How to Survive the First Week Home with Baby?



Plan Ahead for Sleep: If you have a partner, you need to talk about sharing duties beforehand. Babies eat every 3-hours. Let your partner (or mom or whoever is helping you out) feed the baby at midnight and 6am while you take the 9pm and 3am. Even if you’re breastfeeding, pump some during the day so that you can sleep through at least one of those two feeds, even if it’s every once in a while.

The Power of the Swaddle: Most babies like to be swaddled and it’ll help them go to sleep and stay that way. Ask the nurses to show you how to do it several times. It’s an art. Learn it. Love it. And buy like 100 receiving blankets (from BabyDepot, if you want a good deal) so you can do it always, especially while baby needs help regulating his temp. Be sure to get soft ones. Baby’s skin is brand new.

Make Feeding Baby Easy: There’s nothing more annoying than having had an epidural or spinal in your back and it aching for weeks afterward because of your bad posture when you feed baby. Get a Boppy Pillow and use it whether you’re bottle feeding or breastfeeding. Don’t be like me. I thought they were superfluous. I was wrong. They rock.

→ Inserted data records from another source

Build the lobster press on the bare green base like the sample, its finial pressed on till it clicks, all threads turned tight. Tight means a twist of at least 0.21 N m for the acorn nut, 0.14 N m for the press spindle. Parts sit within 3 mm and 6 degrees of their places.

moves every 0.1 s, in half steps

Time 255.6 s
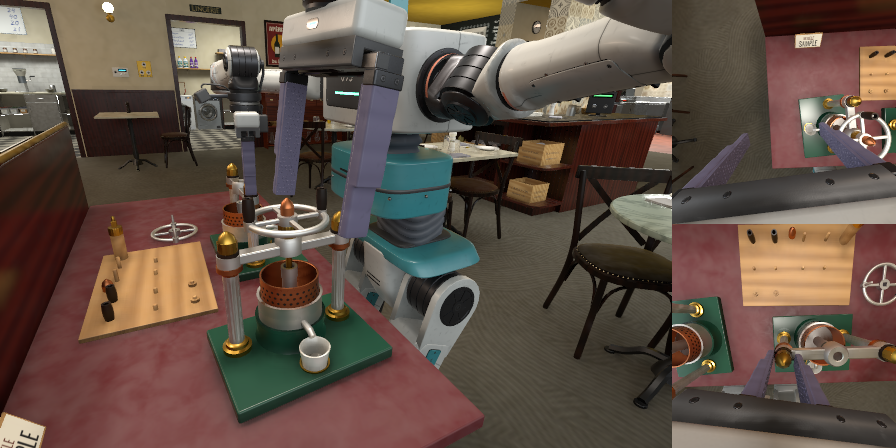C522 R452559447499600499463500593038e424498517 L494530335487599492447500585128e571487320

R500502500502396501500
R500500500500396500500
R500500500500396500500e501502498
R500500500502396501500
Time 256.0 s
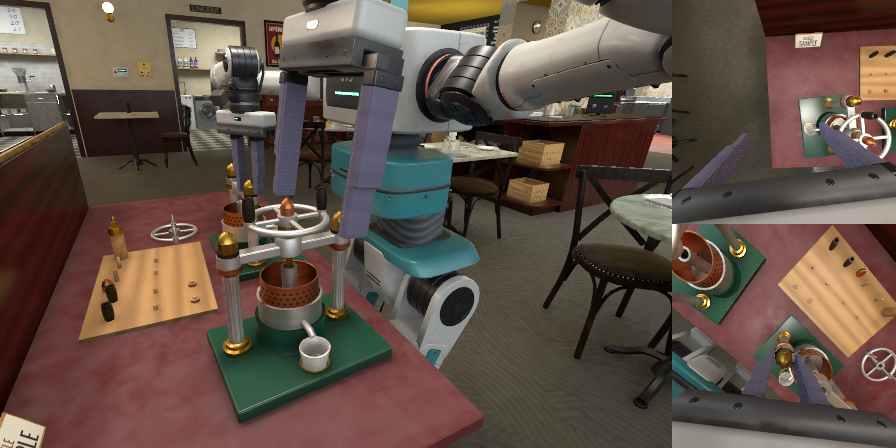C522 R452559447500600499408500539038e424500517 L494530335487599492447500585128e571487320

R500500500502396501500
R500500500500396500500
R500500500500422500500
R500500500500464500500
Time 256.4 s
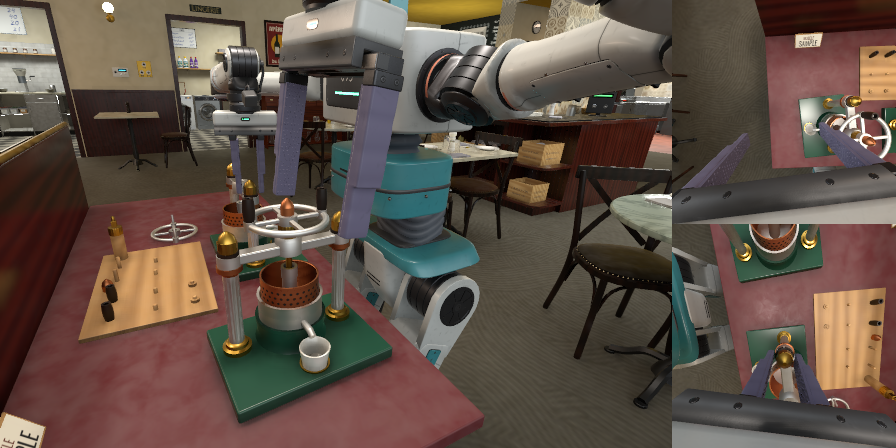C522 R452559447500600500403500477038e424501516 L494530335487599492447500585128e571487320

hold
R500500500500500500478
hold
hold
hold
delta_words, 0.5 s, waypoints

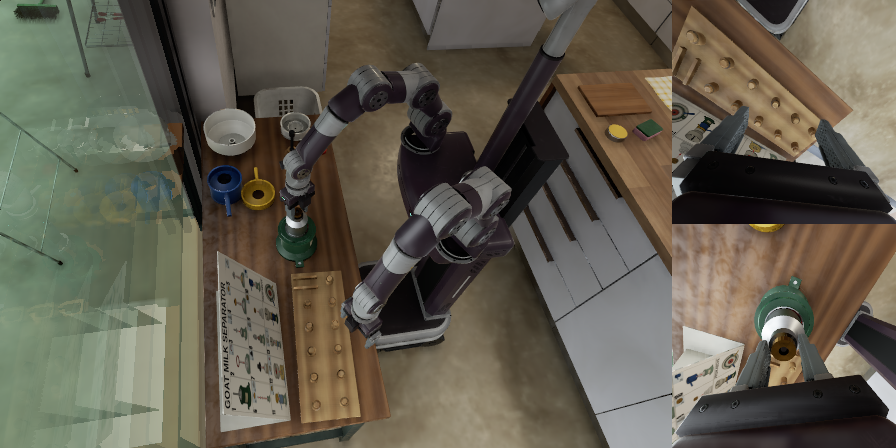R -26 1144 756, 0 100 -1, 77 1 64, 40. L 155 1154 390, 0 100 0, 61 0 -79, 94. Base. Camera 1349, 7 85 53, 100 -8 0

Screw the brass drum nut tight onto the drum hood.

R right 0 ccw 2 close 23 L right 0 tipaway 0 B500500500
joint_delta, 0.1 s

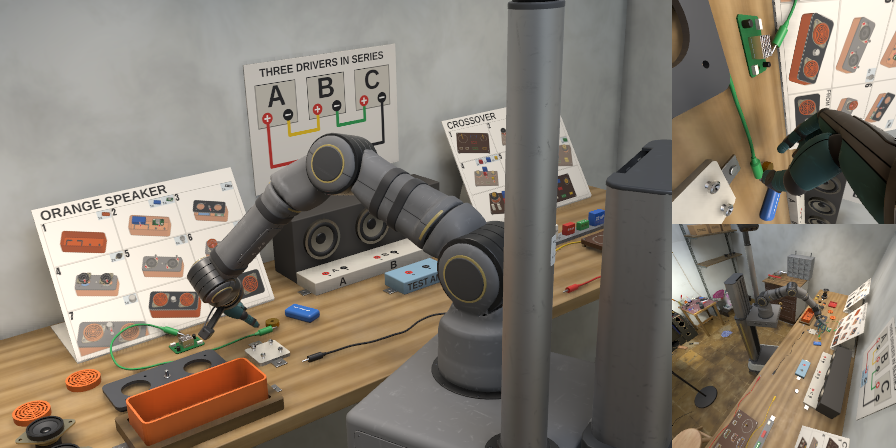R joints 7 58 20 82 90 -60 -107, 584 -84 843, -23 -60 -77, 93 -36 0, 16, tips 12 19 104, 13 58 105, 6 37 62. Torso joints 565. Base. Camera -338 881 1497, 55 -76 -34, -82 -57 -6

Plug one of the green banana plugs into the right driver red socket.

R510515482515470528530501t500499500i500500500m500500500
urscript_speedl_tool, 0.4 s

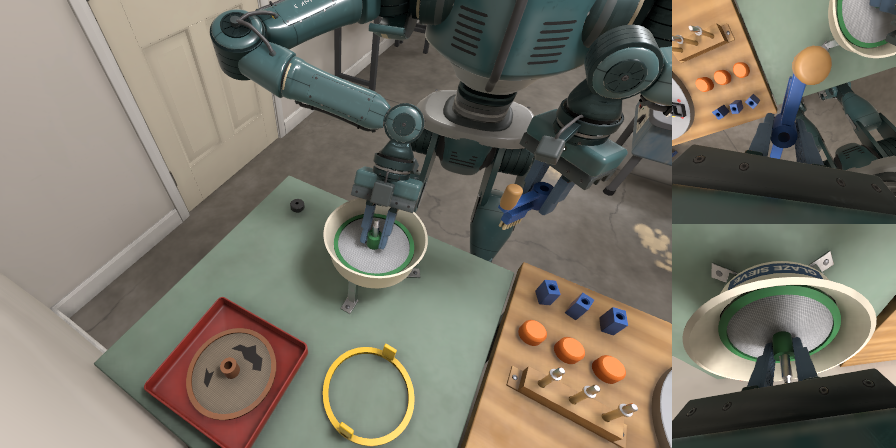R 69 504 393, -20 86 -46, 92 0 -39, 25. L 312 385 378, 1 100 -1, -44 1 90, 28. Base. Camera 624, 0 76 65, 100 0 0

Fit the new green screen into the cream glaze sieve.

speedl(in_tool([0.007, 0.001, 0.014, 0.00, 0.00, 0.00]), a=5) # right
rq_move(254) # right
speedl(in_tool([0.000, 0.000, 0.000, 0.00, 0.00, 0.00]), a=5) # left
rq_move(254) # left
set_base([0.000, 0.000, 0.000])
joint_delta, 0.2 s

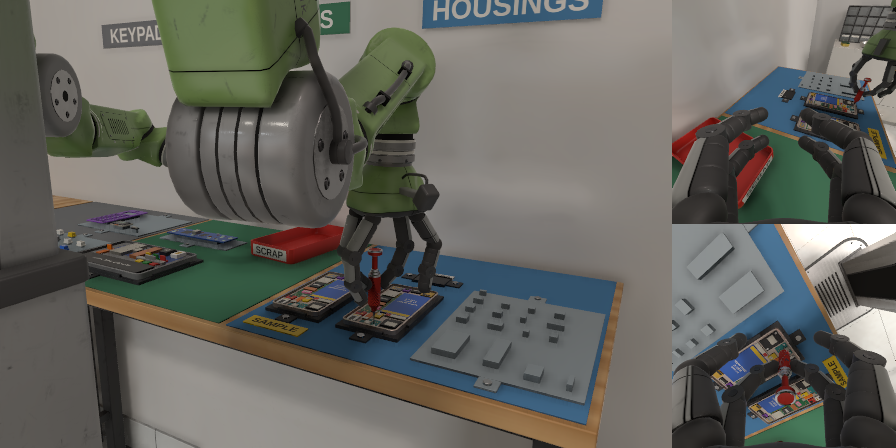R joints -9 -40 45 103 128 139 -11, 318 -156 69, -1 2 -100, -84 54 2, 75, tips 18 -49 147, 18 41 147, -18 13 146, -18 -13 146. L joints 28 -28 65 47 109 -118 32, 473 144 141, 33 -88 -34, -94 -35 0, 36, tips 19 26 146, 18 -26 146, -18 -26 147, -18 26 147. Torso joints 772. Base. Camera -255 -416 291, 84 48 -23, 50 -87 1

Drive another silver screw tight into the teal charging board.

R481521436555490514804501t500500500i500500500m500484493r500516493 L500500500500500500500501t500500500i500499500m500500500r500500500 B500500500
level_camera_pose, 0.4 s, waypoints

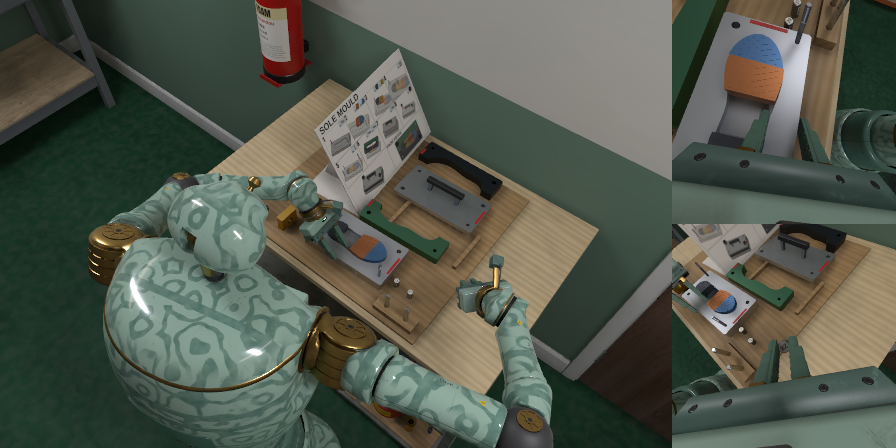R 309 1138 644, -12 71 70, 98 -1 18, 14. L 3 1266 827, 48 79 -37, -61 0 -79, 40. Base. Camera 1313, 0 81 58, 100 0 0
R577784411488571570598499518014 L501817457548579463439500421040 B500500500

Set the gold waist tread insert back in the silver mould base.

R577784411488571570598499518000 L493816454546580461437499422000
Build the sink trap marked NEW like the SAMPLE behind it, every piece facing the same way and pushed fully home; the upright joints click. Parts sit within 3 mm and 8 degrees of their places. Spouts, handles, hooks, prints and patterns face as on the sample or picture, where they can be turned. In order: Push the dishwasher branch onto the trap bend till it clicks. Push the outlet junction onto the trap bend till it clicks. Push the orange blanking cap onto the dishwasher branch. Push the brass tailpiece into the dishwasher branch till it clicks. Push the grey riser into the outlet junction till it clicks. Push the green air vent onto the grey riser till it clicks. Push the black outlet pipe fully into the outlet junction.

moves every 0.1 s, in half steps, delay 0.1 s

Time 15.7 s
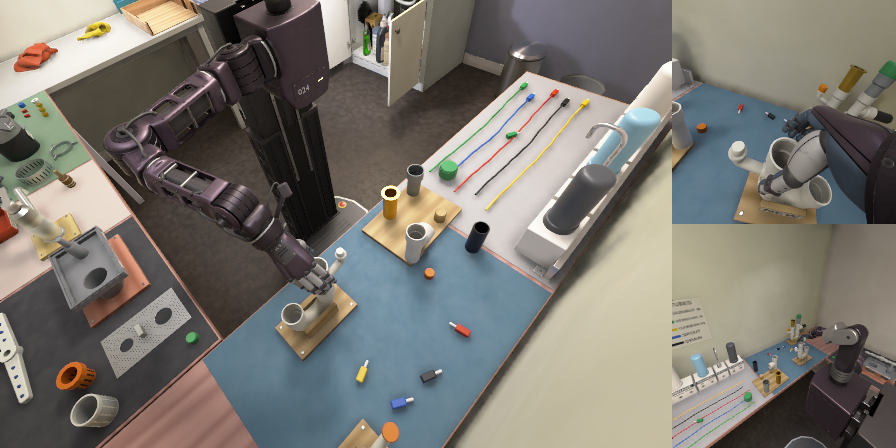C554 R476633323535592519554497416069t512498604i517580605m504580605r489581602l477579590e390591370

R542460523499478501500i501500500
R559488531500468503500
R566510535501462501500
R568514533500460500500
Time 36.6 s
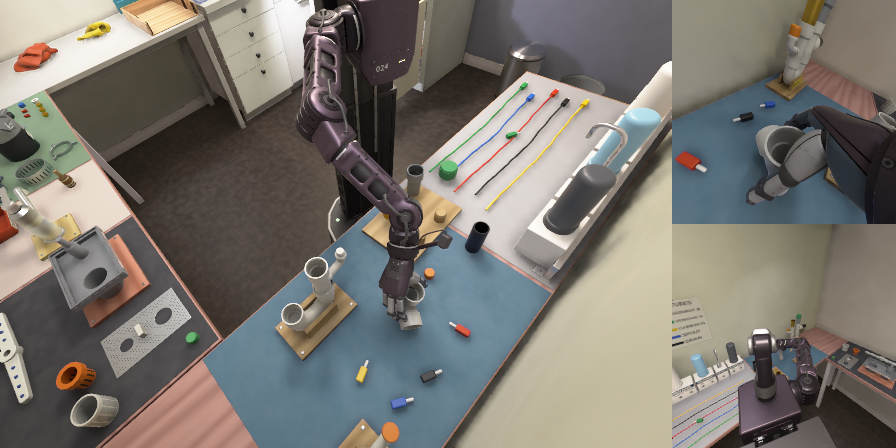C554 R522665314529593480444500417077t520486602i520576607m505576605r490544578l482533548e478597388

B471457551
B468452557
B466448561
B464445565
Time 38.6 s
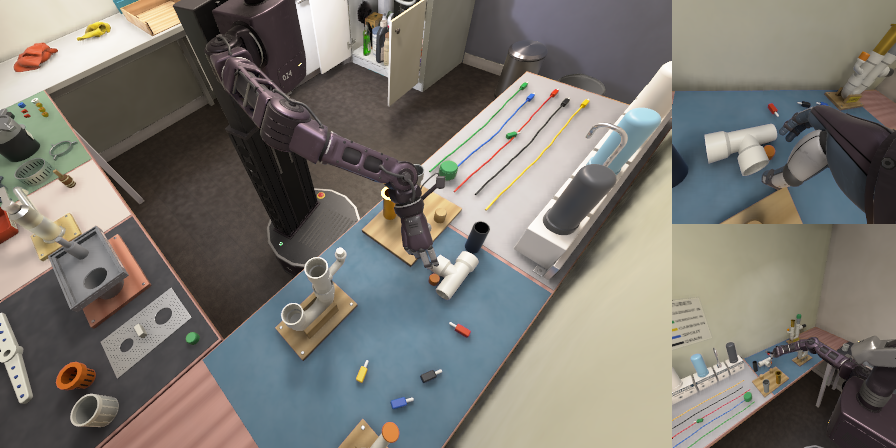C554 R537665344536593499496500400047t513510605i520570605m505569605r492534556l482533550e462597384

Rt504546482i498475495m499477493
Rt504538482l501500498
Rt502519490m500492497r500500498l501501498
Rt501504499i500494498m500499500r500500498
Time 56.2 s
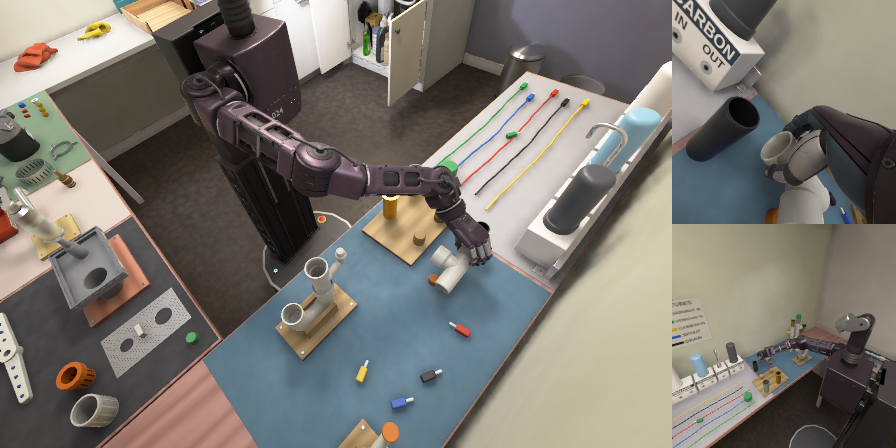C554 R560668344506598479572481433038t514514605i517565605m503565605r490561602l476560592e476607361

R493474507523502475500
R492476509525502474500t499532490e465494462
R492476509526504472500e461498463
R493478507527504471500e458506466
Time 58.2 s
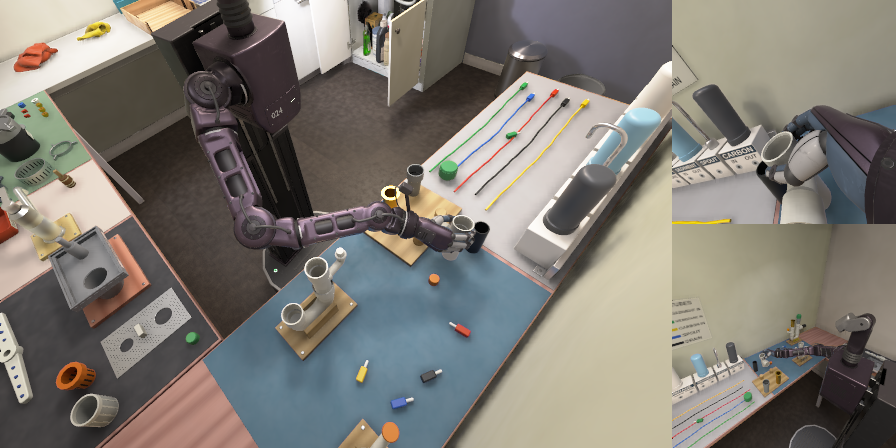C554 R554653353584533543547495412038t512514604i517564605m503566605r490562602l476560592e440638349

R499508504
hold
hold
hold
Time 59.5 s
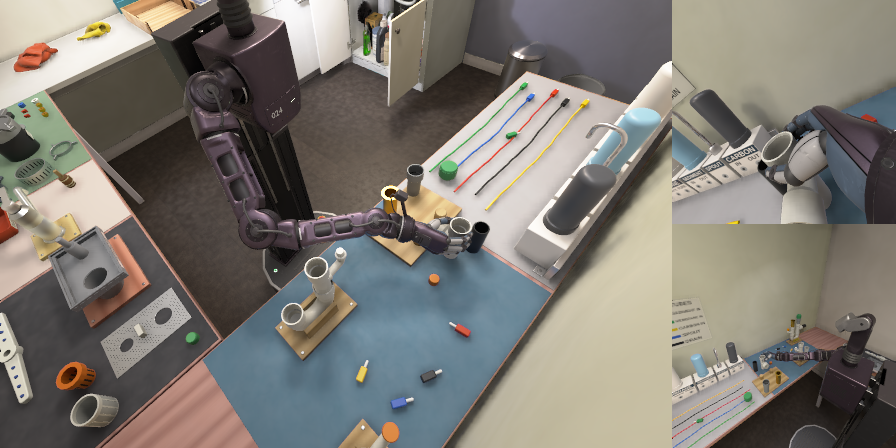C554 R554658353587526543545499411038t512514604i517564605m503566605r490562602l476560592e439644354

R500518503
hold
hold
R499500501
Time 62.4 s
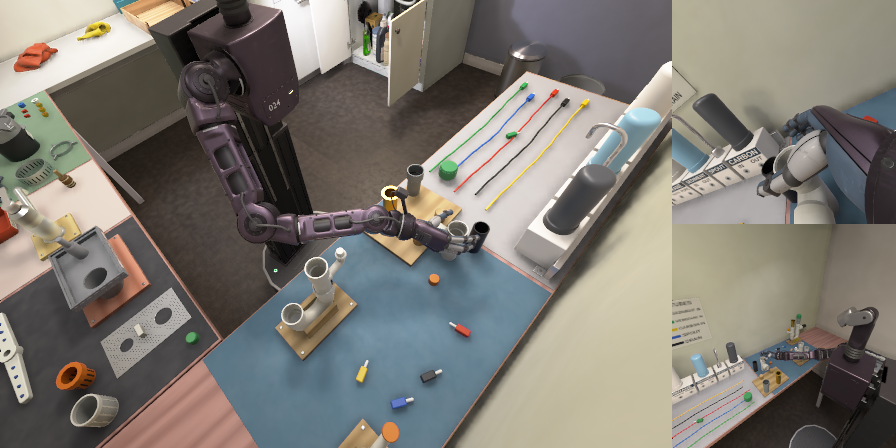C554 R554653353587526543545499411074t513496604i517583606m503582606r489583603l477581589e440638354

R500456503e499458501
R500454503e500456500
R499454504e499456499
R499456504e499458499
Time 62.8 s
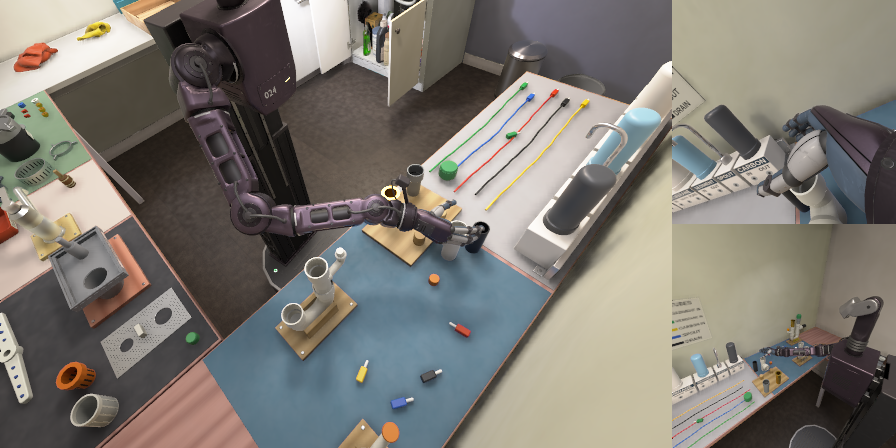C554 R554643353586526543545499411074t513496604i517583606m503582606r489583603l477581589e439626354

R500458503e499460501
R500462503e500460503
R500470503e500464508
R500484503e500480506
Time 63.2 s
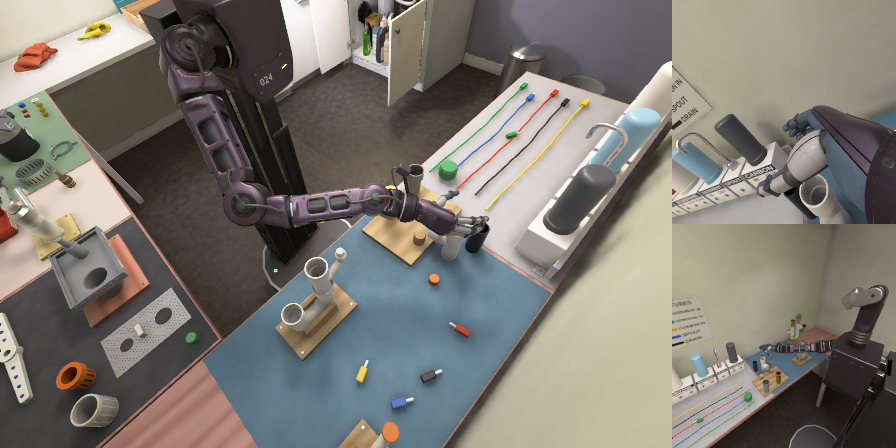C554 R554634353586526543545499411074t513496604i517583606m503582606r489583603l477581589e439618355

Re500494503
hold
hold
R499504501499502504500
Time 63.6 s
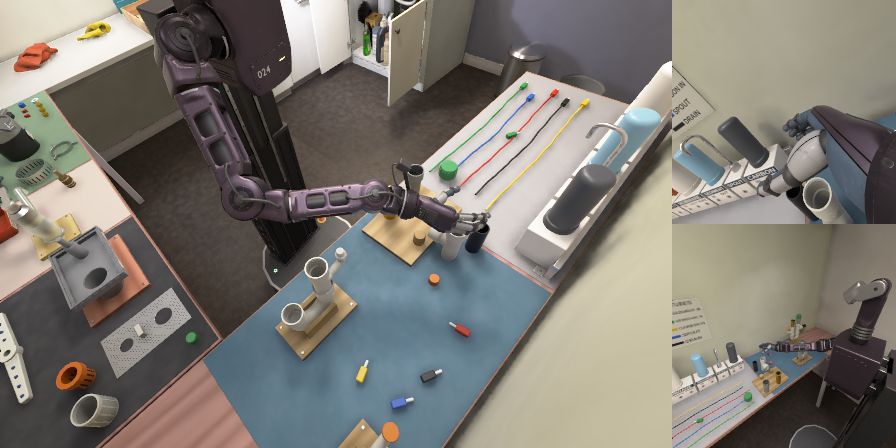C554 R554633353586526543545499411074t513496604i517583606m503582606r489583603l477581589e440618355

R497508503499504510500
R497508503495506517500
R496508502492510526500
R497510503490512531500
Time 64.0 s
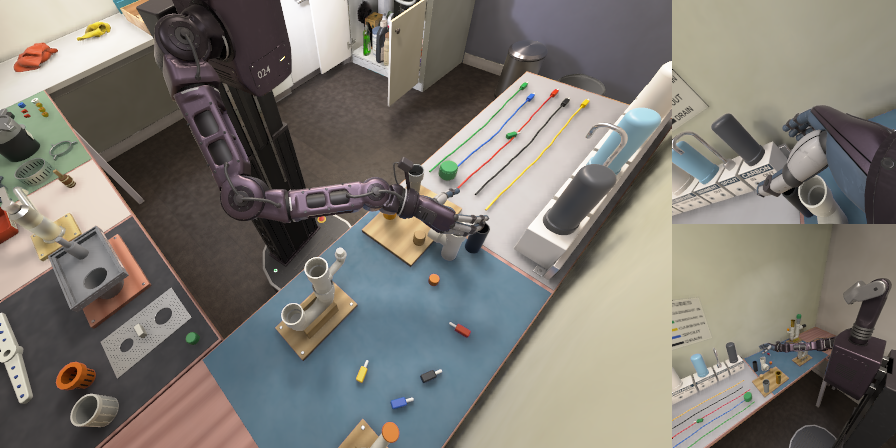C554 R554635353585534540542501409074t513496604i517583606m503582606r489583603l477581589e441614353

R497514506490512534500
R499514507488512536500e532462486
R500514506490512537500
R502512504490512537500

Feed Yourself and Drink: You need to eat to keep up your strength, keep you from being cranky and to make sure your breastmilk comes-in and stays strong. Drink lots of water, too. This goes for your partner as well.

Take Care of Your Back: An epidural or spinal can take some time to get over being sore. Also, your whole center of gravity just changed. So, try laying-off your back. Think smart before bending. For example, I don’t know who came up with it, but the inventor of the “second shelf” in the playpen needs a Nobel Peace Prize. I can change a diaper in that and put baby to sleep without hardly bending. No more backache for me.

Time is of the Essence: Imagine a scenario where you’ve been up for over 24-hours while someone tiny and cute yells at you that their 5th dinner isn’t ready, it’s 3am and now you have to microwave water?! Um, no. The bottle warmer can shave anywhere between 3-5 minutes off warming a bottle. So. Worth. It. Apply that theory to everything and find time-shortcuts. Or just let baby cry. You decide.

Organization is SO Important: We have way too many things now. Little outfits (dirty and clean), 100 receiving blankets (again, dirty and clean), bottles (OMG, dirty and clean), breastfeeding equipment (gah! there’s a trend!), and diaper change materials (yup, both kinds). I have 8 laundry baskets, 45 tubs, 99 wicker baskets and I still don’t have enough. But if I didn’t have all these, there’d be chaos in the streets. I need organization so I can find my brain.